Popov (b. 1946) is a member of the staff of the Polytechnical Museum. In mid-February a search was made at his home. From then until his arrest on 11 July he was repeatedly interrogated. The investigators were interested in Lyubarsky, Melnik (arrested in Leningrad on 17 January 1972, CCE 24), V. Vetkovsky, and E. Orlovsky (CCE 24).
After his arrest (in July 1972) Popov began to give detailed testimony.
♦
At his trial Popov pleaded guilty on all counts and stated that he repented of what he had done.
The witnesses who testified at the trial were G. Banova, V. Vetkovsky, Smirnov, Yu. Melnik and K. Lyubarsky. The court heard a reading of a deposition by Pogosbekov (who could not appear in court as he was serving in the army), a former student at Kharkov University whom Popov had met in Kharkov and Baku. During the pre-trial investigation he had confirmed the allegation of Popov’s circulation of samizdat literature. His deposition abounded in revelations of Popov’s activity and views as having an anti-Soviet tendency. As early as 1970 Pogosbekov had informed the KGB of Popov’s anti-Soviet activities. Popov confirmed without reservation Pogosbekov’s deposition.

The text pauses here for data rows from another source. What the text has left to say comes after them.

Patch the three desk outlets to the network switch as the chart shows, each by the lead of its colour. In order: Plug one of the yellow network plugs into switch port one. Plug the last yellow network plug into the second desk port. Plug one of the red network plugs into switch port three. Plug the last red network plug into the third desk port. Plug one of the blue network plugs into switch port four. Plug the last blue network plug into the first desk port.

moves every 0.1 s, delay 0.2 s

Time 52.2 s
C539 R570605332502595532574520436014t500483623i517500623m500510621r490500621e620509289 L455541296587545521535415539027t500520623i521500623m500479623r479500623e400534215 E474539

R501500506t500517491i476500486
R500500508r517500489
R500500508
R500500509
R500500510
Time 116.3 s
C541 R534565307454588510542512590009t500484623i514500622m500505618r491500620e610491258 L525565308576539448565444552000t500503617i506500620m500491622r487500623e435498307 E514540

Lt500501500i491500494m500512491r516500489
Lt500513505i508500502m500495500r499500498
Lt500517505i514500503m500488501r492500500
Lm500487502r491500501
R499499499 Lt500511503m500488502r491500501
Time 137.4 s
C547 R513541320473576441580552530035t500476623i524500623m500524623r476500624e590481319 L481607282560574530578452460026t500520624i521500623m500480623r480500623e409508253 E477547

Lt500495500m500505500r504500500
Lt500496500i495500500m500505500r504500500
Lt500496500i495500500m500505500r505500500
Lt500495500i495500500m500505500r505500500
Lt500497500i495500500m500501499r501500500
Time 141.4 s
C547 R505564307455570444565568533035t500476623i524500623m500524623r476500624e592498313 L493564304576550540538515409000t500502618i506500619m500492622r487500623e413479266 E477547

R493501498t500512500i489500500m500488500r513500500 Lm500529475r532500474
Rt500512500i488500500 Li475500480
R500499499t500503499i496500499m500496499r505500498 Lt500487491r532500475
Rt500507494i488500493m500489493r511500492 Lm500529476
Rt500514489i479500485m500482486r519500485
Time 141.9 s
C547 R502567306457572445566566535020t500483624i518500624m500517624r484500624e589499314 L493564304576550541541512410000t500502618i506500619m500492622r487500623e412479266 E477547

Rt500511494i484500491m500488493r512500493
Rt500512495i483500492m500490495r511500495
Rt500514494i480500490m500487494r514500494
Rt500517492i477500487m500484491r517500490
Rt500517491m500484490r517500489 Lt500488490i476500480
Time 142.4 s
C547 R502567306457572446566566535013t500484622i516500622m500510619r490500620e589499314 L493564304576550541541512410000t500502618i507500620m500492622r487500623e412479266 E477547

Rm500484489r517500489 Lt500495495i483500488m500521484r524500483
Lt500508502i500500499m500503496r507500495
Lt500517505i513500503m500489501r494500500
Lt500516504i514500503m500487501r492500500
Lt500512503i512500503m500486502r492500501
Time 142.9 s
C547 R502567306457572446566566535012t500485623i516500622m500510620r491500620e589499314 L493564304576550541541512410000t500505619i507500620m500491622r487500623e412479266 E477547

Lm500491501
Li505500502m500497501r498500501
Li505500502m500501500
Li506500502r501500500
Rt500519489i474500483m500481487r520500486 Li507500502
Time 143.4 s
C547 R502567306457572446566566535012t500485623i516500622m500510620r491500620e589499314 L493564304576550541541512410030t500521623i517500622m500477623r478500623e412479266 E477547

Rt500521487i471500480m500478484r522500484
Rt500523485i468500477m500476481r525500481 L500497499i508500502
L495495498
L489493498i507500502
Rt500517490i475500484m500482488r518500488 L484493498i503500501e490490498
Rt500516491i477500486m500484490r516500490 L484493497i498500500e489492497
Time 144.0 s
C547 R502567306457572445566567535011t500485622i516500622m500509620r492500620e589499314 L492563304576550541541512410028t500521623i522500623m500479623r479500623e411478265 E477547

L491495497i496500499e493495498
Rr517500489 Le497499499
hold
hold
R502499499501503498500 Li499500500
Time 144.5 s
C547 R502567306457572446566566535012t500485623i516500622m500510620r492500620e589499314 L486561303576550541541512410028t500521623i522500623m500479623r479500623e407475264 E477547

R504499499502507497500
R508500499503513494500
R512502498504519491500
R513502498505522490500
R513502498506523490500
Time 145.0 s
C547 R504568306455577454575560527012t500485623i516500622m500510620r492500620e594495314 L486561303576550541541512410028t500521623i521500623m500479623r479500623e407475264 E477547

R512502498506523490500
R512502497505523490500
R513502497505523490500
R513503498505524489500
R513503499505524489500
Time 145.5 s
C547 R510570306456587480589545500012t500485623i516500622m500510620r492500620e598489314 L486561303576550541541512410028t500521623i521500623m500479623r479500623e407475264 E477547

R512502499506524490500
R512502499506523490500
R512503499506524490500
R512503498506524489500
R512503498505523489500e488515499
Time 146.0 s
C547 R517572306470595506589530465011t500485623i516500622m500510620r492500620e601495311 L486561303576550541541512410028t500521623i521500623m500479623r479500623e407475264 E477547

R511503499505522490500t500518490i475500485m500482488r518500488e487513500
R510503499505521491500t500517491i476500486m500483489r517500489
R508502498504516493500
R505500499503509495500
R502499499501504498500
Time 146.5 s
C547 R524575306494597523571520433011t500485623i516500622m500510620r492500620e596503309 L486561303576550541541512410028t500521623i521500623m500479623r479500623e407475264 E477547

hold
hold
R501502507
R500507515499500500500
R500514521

During the questioning Popov reproached the witnesses Vetkovsky, Smirnov, Melnik and Lyubarsky for insincerity. He accused Lyubarsky of having tried to mislead the investigators. In particular, Lyubarsky had stated that Popov had received a special issue of Posev from him, whereas Popov maintained that he had received it from Shikhanovich.
Supplementing his testimony, Popov stressed the role of Lyubarsky in the formation of his own views. He declared that now he realized their anti-Soviet, subversive character. Popov once again emphasized that he had received Posev from Shikhanovich and not from Lyubarsky.
The procurator, supporting the indictment, nonetheless asked that the defendant be sentenced to three years deprivation of freedom, to be suspended “in view of his complete repentance”. Defence counsel, agreeing with the prosecution, asked for a suspended sentence.
In his final plea Popov promised not only to break with samizdat activity but to do all he could to counter such activity among the young people he knew. Moreover, he indicated to the court the necessity of taking strict measures against Lyubarsky, Shikhanovich and Orlovsky as they had exercised an influence on young people. Popov called on witnesses Vetkovsky and Smirnov to change their views, “otherwise; a severe fate will be in store for them”.
The court found Popov guilty of committing a crime under Article 70 of the RSFSR Criminal Code. The text of the verdict noted as an established fact that Popov had received Posev from Shikhanovich. A copy of the Chronicle of Current Events was among the samizdat material incriminating Popov and mentioned in the verdict.
The court sentenced Popov to a three year suspended sentence with a probationary period of 5 years (in accordance with Article 44 of the RSFSR Criminal Code).
==========================
NOTES
[1] On Julius Telesin see CCE 7.13, item 13, and 8.12, item 8. See also his forward to P. Reddaway, Uncensored Russia (1972).
[2] Social Problems was a samizdat journal edited by Valery Chalidze and published in Moscow from 1969 to 1972. Various items from it were published in Dokumenty Komiteta prav cheloveka (Proceedings of the Moscow Human Rights Committee), International League for the Rights of Man (777 UN Plaza, New York, NY 100017), 1972.
[3] The full text of Kronid Lyubarsky’s final words in court was published (in Russian) in Almanakh samizdata, No 1, Amsterdam, 1974 (pp. 39-50).